If you absolutely have to use Microsoft Windows, ensure you are using x86_64 Windows Professional (x86_64 is also known as 64 bit processor) or higher version. Also, ensure the hidden Administrator user account has a password, create a secondary administrator account - admin - to be used exclusively to (un)install software and configure devices. All other user accounts must belong to the Restricted user group. This will prevent any user from accidentally installing any virus, Trojans, spyware or other malware. The best way to access the hidden Administrator user account is to start Windows in Safe Mode. All Home versions of Windows prevents the main Administrator user account from being accessed locally but is still accessible from the internet. I also recommend turning off Windows Automatic Updates and only install the patches released on Patch Tuesday or the Service Packs which are released once every few years.
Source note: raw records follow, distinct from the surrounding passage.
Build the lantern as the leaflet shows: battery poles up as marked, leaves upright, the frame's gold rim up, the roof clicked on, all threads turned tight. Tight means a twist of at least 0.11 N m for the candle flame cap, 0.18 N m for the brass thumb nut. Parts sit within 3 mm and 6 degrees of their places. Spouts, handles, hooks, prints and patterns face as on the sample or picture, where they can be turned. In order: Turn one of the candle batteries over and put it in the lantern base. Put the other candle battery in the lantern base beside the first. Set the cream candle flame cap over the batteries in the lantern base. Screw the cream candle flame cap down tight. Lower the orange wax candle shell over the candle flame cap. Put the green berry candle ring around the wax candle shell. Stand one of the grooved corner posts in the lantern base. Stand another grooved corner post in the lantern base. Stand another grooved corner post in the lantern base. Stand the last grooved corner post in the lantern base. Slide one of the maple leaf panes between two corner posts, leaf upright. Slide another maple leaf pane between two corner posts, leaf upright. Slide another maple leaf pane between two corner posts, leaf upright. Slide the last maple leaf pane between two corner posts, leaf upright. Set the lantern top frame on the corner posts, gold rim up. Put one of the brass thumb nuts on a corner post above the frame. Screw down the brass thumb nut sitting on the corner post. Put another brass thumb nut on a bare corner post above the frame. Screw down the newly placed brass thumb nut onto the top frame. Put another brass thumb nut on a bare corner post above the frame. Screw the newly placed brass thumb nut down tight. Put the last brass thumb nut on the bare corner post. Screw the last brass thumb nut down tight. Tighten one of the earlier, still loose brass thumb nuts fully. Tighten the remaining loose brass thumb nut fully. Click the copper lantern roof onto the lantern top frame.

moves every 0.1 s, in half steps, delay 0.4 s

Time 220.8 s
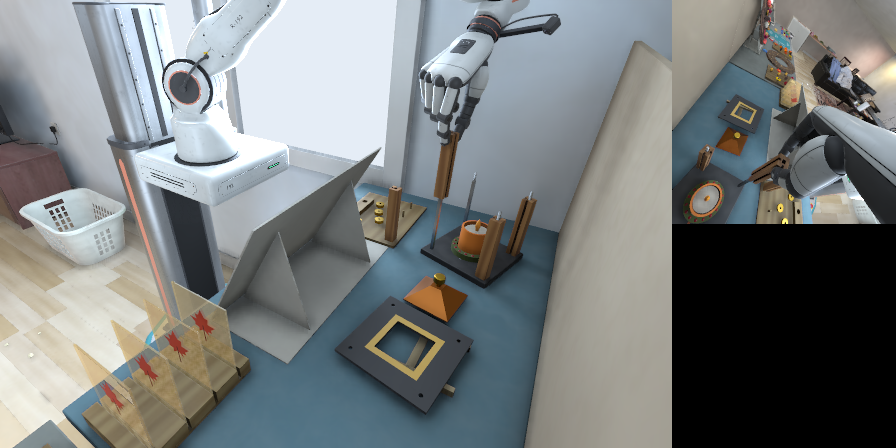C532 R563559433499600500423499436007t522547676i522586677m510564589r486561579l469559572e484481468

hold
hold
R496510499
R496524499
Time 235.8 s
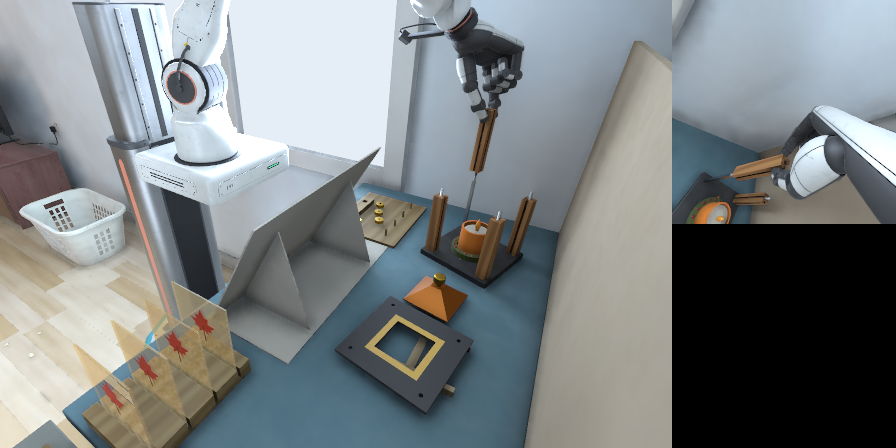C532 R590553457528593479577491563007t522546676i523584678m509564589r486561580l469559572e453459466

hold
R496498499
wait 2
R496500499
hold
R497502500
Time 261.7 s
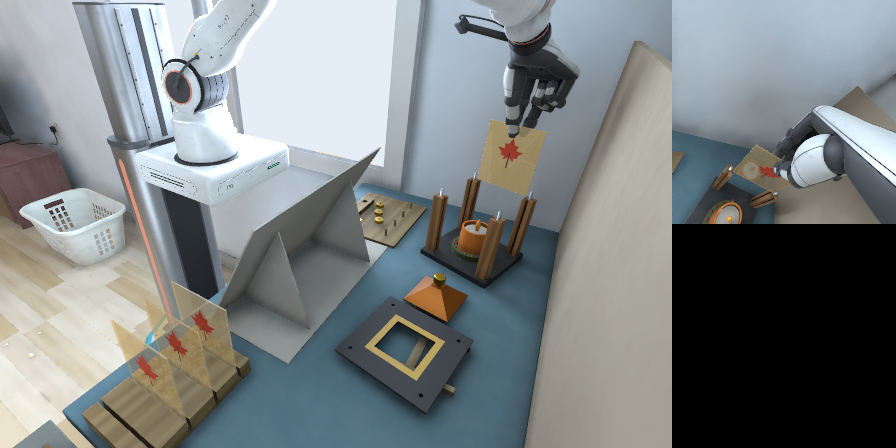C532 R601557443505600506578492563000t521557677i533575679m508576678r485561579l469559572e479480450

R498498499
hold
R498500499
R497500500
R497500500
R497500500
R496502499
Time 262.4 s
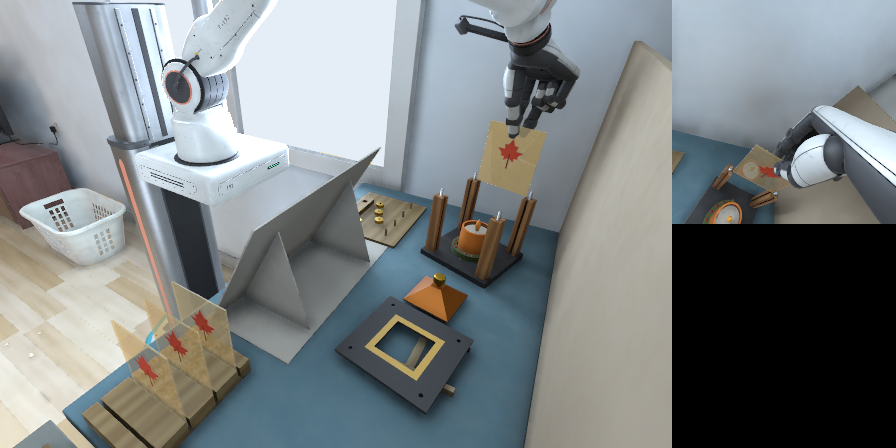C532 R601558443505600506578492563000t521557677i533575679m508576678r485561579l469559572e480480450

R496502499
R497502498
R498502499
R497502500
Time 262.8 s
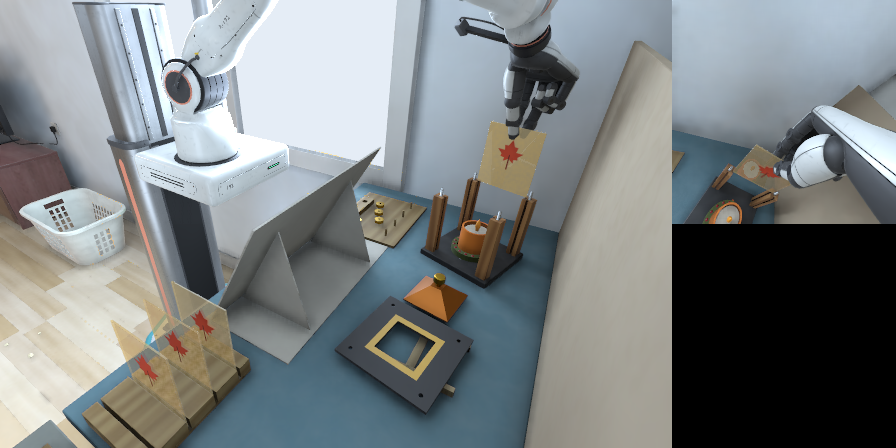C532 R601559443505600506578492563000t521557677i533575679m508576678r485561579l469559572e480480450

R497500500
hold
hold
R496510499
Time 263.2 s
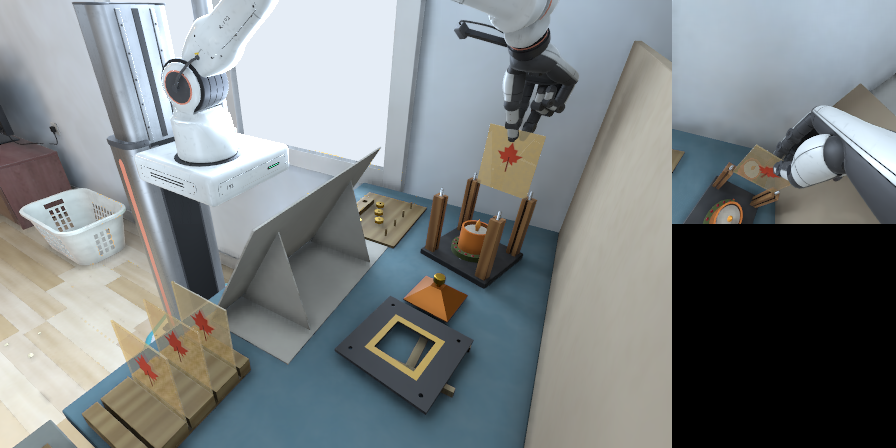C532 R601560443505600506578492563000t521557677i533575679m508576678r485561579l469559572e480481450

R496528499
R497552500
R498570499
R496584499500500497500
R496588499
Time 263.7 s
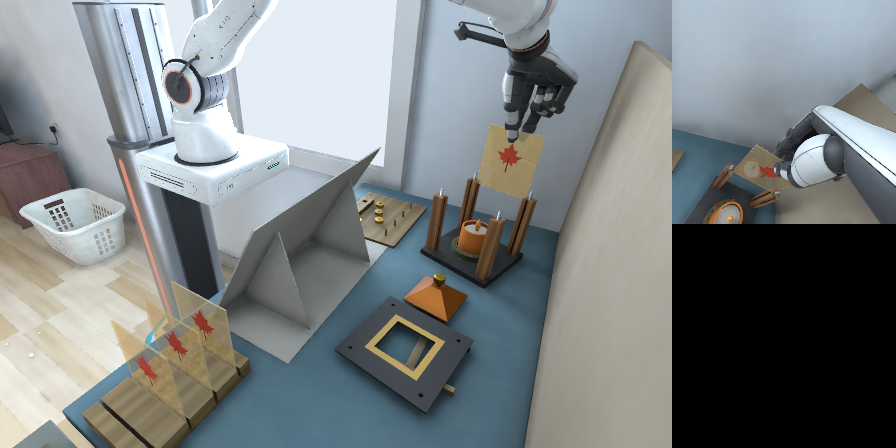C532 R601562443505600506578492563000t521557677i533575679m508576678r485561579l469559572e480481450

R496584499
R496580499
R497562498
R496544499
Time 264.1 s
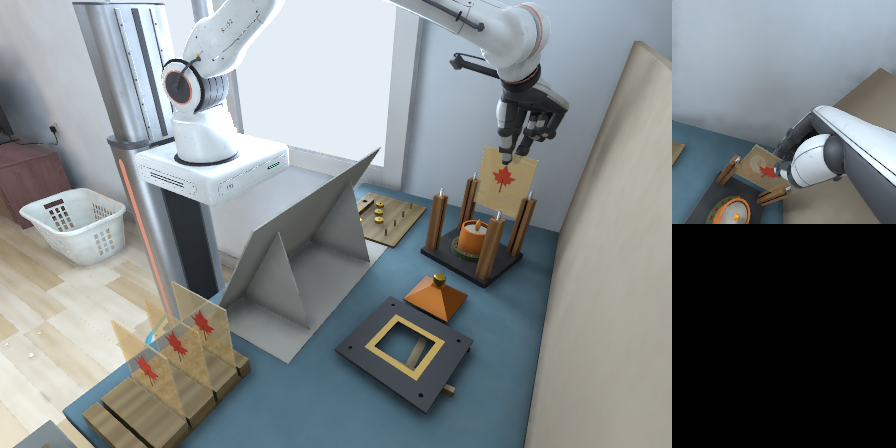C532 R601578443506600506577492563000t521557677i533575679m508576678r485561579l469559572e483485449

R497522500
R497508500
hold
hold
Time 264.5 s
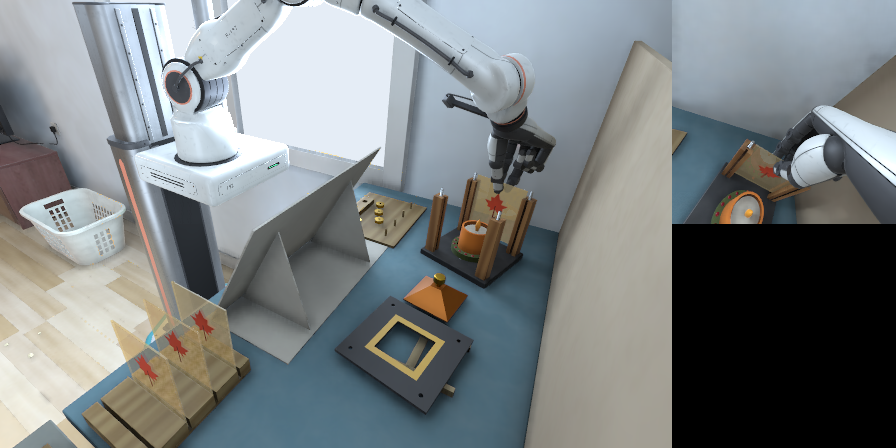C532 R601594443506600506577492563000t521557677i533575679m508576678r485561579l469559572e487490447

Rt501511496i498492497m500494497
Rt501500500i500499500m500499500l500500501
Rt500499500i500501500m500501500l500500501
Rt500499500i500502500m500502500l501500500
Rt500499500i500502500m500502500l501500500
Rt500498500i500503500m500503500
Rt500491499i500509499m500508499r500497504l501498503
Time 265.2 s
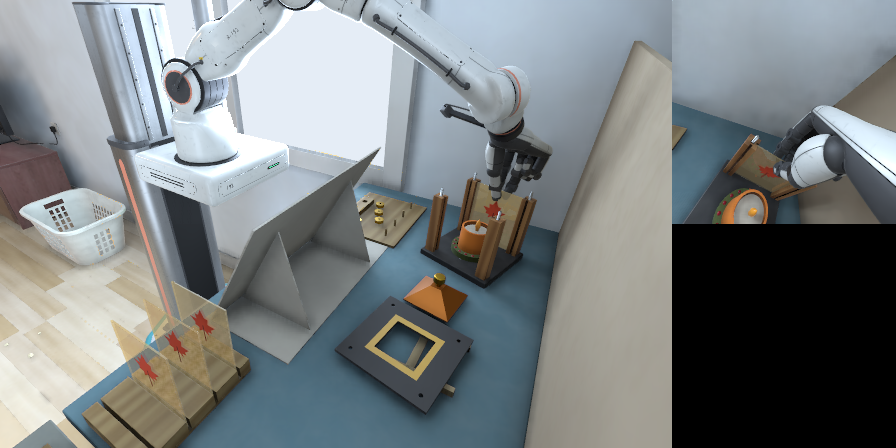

Having a very secure system still means nothing if the computer user is operating the computer in an insecure manner i.e. runs the computer with administrator (root in Linux/Unix systems) priviliges, users on the computer have no password protection (Linux will not install or create users unless passwords are assigned). 64 bit system users also need to accept the fact that websites that has malicious code embedded in it's web pages will be inaccessible. Sites like mail.yahoo.com will be difficult to navigate due to the fact that Yahoo is adopting Microsoft technologies. It also means that mail.yahoo.com will become more easily hacked by the Russian Mafia that are working with the Chinese Secret Service. They should also avoid Hotmail or websites that uses ASP.NET (a Microsoft technology).
I hope you watch W5: Investigating Canada's big cyber security problem and follow my suggestions - use x86_64 Linux, run the computer as a standard user and have all users password protected.